Los que se tumban boca abajo son los que están muertos
Sin embargo, la investigación ya muestra otros resultados alentadores. «Observamos que la postura de la cerda permite predecir si habrá un porcentaje de pérdidas alto o bajo. Las cerdas con una o más crías muertas parecen tumbarse más boca abajo. ¿Por qué? Quizá tenga que ver con las patas o la ubre. De hecho, cuando tienen mastitis, también suelen tumbarse boca abajo. Esto ya lo hemos podido observar antes del parto y podría utilizarse como herramienta de gestión. Además, son sobre todo los lechones pequeños los que mueren».
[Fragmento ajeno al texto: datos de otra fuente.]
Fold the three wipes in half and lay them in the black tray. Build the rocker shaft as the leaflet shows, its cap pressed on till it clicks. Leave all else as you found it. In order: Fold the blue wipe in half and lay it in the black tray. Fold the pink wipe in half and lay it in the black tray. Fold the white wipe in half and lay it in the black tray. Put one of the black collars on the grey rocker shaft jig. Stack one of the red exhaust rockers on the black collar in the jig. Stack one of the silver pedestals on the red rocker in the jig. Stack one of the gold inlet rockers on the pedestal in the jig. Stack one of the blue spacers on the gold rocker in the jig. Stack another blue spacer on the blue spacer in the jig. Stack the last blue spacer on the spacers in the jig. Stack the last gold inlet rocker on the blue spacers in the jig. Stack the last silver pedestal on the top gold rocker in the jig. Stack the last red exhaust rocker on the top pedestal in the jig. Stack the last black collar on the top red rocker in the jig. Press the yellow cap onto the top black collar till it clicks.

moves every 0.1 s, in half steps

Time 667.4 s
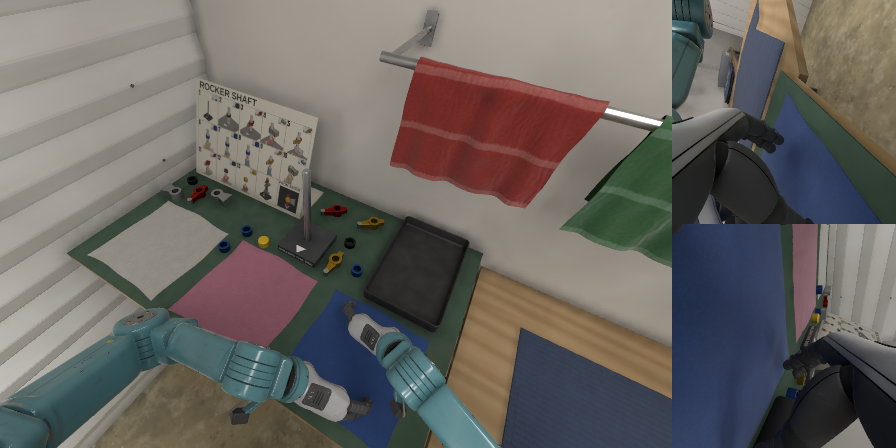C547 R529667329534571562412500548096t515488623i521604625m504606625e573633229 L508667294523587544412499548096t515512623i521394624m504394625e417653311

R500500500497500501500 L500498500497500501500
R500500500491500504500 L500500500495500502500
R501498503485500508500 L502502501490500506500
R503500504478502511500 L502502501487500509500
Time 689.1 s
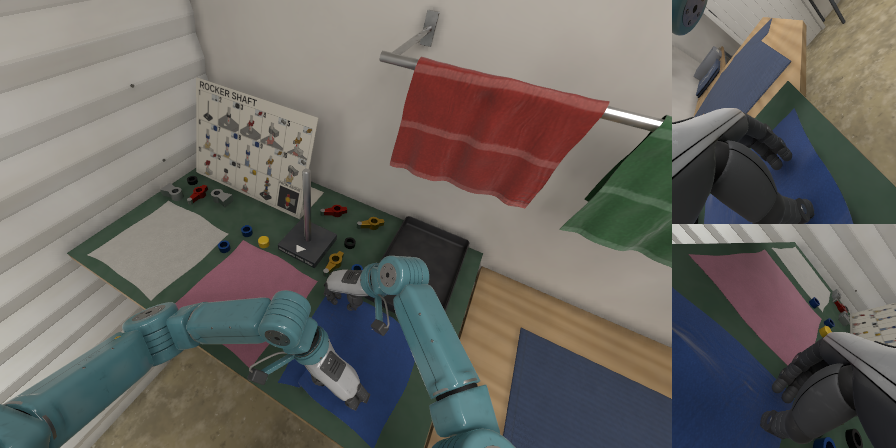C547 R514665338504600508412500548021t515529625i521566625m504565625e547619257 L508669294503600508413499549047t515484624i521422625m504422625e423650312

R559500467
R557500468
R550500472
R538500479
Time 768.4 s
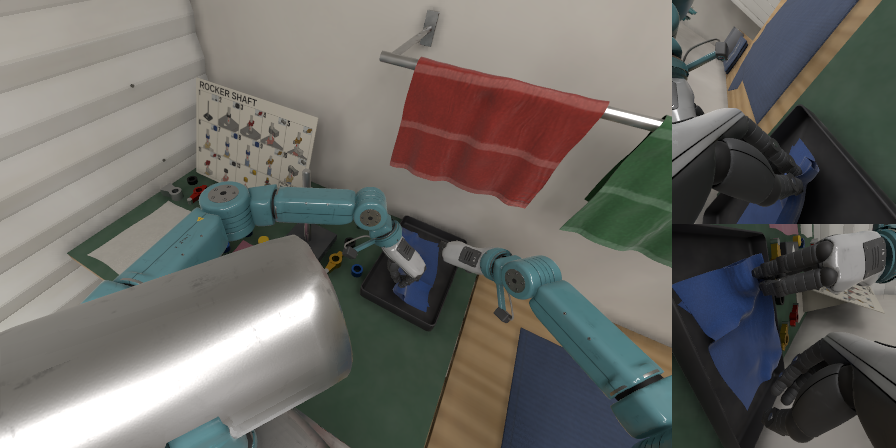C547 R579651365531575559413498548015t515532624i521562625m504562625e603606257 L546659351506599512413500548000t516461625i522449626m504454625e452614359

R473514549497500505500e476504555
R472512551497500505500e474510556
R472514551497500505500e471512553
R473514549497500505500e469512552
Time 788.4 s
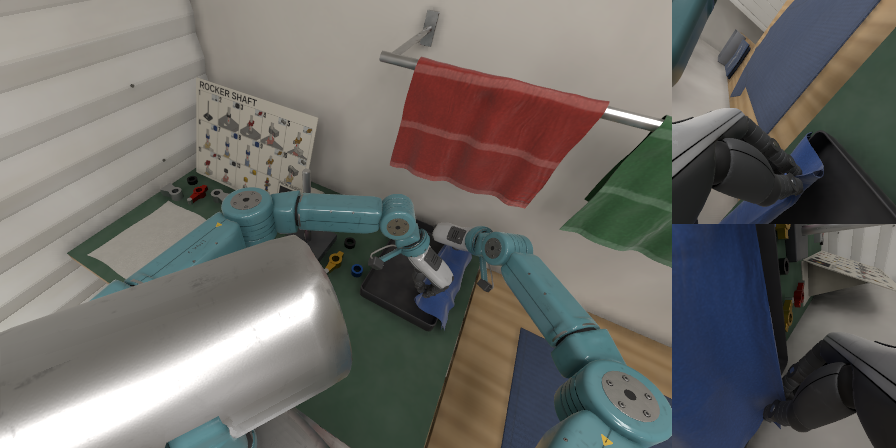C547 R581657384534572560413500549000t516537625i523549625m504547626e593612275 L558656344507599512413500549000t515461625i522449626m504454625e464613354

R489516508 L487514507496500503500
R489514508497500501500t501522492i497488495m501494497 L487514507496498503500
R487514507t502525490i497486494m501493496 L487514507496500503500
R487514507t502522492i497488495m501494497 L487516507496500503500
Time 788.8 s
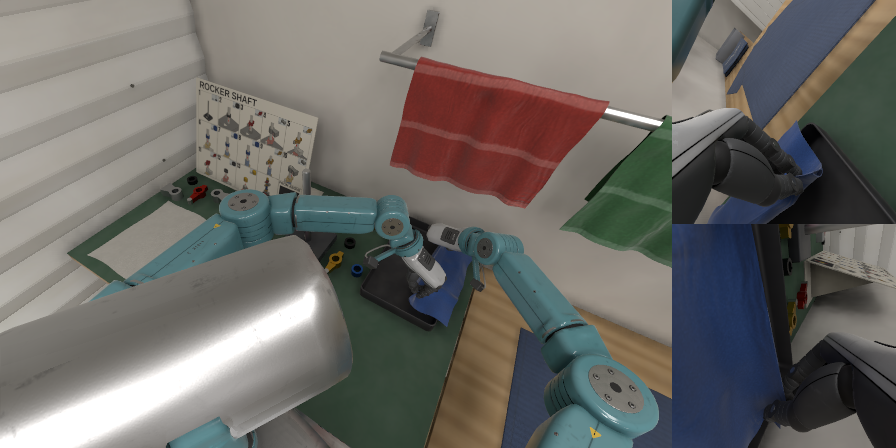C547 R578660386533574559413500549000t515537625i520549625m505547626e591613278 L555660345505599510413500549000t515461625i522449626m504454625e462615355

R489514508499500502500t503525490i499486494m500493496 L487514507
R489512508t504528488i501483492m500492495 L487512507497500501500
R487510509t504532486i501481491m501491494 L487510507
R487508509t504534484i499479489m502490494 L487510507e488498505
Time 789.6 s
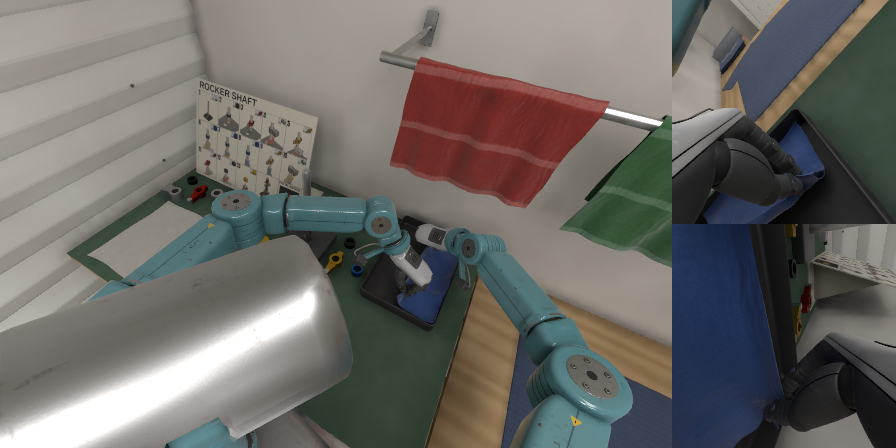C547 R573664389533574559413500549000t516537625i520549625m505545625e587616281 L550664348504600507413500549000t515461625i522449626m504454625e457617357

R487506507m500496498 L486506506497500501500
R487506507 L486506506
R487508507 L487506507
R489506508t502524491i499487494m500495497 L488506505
Llama la atención que Brummelhuis haya tenido más o menos la misma experiencia. Las cerdas que presentaban un alto porcentaje de pérdidas en una jaula de parto convencional también mostraban un mayor índice de pérdidas en el sistema de cría en libertad, y viceversa. Quizás la genética tenga, después de todo, una influencia más importante en las pérdidas que el mero sistema de jaula de parto. Para Brummelhuis, la paridera de cría en libertad es, sin duda, la paridera ideal. «Al menos para nosotros. Las cifras clave son las mismas que en la situación anterior y el trabajo resulta mucho más relajado. La mortalidad sigue siendo siempre un tema de atención y, por eso, también seleccionamos a nuestras cerdas en función de este criterio».